Gubernur BI : Pentingnya Kestabilan Rupiah bagi Pertumbuhan Ekonomi
Kestabilan nilai tukar rupiah masih menjadi dasar dalam mencapai pertumbuhan ekonomi yang sehat
Penulis: Seno Tri Sulistiyono
Editor: Fajar Anjungroso
Laporan Wartawan Tribunnews.com, Seno Tri Sulistiyono
TRIBUNNEWS.COM, JAKARTA - Kestabilan nilai tukar rupiah masih menjadi dasar dalam mencapai pertumbuhan ekonomi yang sehat, berkesinambungan, seimbang dan inklusif.
Oleh sebab itu, Bank Indonesia (BI) terus menjaga kestabilan rupiah sesuai dengan fundamentalnya.

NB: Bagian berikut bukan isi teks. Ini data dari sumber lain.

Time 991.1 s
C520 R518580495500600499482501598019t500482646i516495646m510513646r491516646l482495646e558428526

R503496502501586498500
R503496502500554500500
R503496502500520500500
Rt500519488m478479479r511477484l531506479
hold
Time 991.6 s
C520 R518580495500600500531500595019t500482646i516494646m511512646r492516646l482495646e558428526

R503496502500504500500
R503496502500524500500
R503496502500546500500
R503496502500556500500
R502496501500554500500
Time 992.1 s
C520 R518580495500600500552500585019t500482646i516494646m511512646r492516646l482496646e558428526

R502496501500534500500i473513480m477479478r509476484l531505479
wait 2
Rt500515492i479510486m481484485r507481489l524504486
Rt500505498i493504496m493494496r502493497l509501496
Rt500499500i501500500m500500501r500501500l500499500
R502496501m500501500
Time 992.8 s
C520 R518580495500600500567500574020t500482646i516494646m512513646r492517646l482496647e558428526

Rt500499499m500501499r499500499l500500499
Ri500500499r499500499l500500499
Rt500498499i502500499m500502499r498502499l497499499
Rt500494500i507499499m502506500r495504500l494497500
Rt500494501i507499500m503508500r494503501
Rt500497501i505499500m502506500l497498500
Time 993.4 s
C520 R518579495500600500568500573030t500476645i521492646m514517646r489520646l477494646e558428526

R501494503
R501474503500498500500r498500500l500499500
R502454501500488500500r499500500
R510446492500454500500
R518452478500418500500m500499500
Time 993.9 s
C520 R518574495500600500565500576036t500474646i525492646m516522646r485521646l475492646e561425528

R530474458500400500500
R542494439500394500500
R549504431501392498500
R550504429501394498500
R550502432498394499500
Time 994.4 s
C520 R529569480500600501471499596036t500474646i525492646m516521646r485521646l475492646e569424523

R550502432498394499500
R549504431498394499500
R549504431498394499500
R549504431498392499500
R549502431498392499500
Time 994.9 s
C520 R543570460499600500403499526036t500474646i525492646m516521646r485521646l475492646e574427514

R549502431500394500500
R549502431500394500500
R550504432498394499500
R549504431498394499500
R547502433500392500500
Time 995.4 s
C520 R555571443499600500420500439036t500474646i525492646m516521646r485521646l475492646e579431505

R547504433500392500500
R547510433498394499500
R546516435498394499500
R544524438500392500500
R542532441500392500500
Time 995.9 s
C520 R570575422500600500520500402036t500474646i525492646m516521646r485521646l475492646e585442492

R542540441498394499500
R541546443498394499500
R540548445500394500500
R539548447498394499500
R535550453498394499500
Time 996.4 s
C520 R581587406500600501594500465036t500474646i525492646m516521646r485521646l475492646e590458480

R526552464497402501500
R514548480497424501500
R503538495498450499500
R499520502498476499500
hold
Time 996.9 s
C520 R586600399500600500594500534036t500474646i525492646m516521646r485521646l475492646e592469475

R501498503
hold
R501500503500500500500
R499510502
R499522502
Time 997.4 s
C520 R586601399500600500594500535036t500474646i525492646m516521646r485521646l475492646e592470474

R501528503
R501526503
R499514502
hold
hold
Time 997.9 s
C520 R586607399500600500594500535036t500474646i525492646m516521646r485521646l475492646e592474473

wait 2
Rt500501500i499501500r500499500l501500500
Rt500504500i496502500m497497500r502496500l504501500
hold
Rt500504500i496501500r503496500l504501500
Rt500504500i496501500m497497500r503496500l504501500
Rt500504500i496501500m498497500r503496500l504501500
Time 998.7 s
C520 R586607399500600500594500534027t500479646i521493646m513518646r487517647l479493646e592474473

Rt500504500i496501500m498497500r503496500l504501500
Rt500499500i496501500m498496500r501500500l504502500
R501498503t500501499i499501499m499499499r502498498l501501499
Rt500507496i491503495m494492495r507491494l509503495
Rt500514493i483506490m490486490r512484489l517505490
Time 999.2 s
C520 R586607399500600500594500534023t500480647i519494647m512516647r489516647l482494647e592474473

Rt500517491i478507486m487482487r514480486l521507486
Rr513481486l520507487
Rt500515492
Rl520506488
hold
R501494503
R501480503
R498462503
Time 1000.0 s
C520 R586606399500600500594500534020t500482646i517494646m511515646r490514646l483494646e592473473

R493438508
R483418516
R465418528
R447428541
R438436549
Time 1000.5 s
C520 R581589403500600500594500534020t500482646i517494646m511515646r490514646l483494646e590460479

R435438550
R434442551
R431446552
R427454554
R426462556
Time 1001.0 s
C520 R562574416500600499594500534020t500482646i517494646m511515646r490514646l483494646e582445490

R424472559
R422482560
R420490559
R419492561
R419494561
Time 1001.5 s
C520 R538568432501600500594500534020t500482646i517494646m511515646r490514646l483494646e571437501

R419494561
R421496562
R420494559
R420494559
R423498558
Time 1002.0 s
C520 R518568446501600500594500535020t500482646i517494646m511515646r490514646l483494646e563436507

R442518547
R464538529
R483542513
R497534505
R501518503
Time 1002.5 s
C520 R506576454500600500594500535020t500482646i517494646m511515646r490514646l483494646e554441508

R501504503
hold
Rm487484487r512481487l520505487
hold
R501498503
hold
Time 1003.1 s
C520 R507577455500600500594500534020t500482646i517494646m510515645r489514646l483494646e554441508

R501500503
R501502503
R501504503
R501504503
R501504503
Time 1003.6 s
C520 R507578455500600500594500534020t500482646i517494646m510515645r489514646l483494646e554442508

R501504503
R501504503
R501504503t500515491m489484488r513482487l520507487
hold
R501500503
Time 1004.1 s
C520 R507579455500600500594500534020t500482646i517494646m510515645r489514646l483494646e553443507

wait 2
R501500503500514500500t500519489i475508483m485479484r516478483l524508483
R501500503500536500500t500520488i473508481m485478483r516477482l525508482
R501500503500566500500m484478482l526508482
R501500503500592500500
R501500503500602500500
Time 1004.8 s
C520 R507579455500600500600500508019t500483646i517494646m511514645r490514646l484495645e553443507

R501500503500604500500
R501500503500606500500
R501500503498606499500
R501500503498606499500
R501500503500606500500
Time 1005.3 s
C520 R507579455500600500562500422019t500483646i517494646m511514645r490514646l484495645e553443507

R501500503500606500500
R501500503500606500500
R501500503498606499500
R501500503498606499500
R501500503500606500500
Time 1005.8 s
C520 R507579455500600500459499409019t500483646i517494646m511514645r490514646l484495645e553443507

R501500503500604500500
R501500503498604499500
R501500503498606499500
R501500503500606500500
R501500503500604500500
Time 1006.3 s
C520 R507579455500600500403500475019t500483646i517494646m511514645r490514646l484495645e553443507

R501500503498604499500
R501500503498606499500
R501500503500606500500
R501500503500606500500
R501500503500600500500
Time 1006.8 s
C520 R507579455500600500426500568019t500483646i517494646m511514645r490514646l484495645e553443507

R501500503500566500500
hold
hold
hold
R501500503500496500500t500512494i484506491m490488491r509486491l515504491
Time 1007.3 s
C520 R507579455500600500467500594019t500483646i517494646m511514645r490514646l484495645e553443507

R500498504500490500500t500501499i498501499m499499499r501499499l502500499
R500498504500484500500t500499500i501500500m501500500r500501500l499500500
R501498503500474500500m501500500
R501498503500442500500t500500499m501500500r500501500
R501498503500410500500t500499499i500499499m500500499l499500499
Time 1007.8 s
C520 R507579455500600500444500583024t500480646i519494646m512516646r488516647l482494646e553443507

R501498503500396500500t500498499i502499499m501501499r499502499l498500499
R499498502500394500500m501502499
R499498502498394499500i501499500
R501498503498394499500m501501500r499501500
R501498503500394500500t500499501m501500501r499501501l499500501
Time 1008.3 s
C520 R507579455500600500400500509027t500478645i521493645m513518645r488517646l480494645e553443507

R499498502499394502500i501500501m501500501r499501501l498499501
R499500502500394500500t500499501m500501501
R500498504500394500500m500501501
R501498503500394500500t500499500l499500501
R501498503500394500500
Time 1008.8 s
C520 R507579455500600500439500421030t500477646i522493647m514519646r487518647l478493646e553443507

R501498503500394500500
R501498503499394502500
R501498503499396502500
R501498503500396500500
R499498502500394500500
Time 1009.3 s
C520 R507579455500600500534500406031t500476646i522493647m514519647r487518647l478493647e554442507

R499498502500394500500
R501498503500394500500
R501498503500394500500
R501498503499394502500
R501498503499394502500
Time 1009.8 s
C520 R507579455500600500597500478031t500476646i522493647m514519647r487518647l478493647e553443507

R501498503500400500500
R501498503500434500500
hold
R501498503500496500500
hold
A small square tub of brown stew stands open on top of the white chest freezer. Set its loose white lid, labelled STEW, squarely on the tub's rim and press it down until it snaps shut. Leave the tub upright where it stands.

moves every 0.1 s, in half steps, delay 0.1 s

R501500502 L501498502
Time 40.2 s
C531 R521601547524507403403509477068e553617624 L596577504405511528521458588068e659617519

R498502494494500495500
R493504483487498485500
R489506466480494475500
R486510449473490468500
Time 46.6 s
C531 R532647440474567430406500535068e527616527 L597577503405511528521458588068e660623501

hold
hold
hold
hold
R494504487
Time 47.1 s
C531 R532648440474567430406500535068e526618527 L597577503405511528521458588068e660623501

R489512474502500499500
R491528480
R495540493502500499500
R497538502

Demikian dikatakan, Gubernur Bank Indonesia, Agus Martowardojo ketika memberikan Orasi Ilmiah pada Dies Natalis 67 tahun Fakultas Ekonomi dan Bisnis (FEB) Universitas Indonesia (UI), Depok kemarin.
“Kita tidak ingin pembangunan yang kuat saat ini, tetapi esok bisa jatuh. Kita tidak ingin pembangunan yang membuat jarak antara yang kaya dan yang miskin semakin lebar jaraknya,” ujar Agus.
Dalam orasi ilmiah tersebut, Agus menjelaskan mengenai fungsi dan tugas BI dalam menjaga nilai tukar dalam tiga pilar, yakni kebijakan moneter, pengaturan sistem pembayaran, dan stabilitas sistem keuangan.
Menurut Agus, dalam kebijakan moneter, bauran kebijakan yang dilakukan BI dalam menjaga inflasi yang terus membaik dalam beberapa tahun terakhir.
“Kami mengharapkan Indonesia bisa masuk menjadi negara dengan inflasi rendah dan stabil,” ujarnya.
Bila dibandingkan dengan negara tetangga, inflasi Indonesia dalam enam tahun terakhir masih berada pada rata-rata 5,2 persen, lebih tinggi dengan Filipina di bawah 3 persen, maupun Malaysia dan Thailand di kisaran 2 persen.
Dia menjelaskan tingginya rata-rata tingkat inflasi karena terjadi kenaikan harga BBM yang menyebabkan inflasi tahunan pada 2013 dan 2014 menembus 8,3 persen.
“Namun 2017 inflasi terjaga pada level 4 persen dan pada 2018 kita menargetkan inflasi pada kisaran 3,5 persen,” ujar Agus.
Agus mengungkapkan Indonesia harus mewaspadai ancaman global terhadap ekonomi. Ancaman utama adalah pembalikan modal atau capital reversal akibat kenaikan The Fed Fund Rate setelah ekonomi Amerika Serikat mengalami pemulihan.
Selain itu, perlu diwaspadai bila The Fed mengurangi neraca (balance sheet) surat utang yang dapat mengakibatkan kenaikan nilai dolar AS.
“Kita juga perlu mewaspadai penurunan kinerja perusahaan ritel, penurunan nilai tukar petani, penurunan pendapatan buruh. Kita harus mewaspadai ini dan perlu disikapi pada sisi fiskal,” ujar Agus.